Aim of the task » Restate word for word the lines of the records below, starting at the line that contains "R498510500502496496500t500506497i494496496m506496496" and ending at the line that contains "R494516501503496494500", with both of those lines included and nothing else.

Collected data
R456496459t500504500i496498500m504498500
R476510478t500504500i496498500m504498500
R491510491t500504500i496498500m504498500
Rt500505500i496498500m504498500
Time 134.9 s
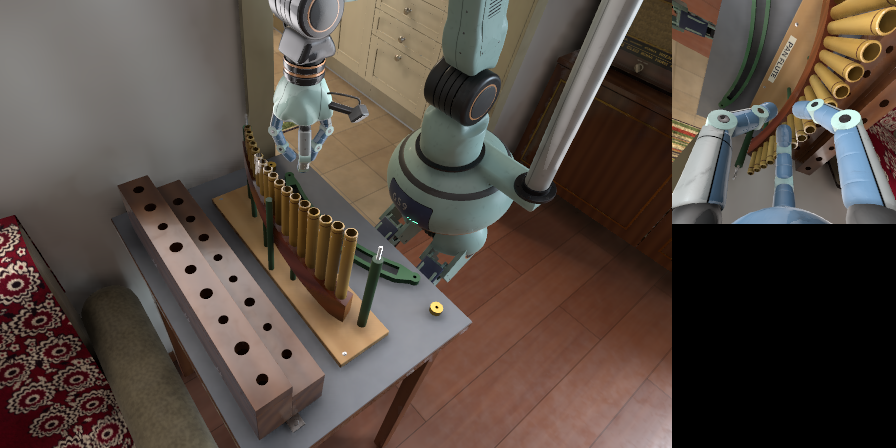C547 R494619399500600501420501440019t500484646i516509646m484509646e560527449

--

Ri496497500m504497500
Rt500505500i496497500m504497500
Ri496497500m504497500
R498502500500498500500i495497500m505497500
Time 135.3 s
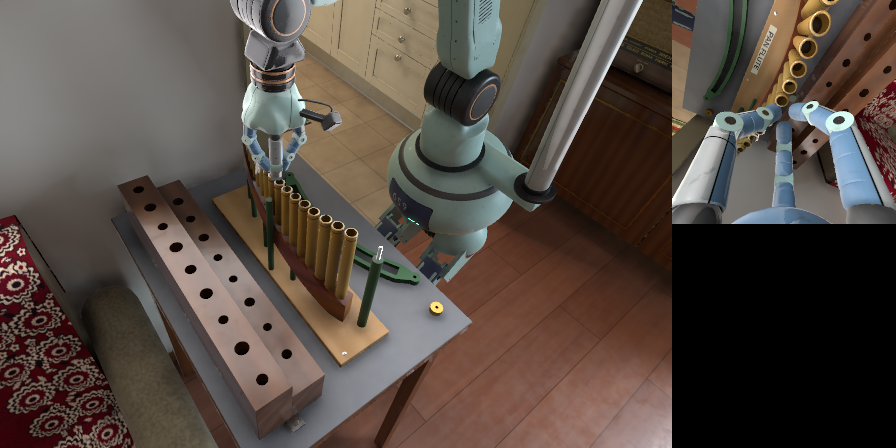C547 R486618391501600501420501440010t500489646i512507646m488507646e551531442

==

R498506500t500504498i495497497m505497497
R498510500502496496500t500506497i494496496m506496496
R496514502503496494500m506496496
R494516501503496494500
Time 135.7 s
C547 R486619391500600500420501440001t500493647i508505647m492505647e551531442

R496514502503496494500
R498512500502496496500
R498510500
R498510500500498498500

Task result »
R498510500502496496500t500506497i494496496m506496496
R496514502503496494500m506496496
R494516501503496494500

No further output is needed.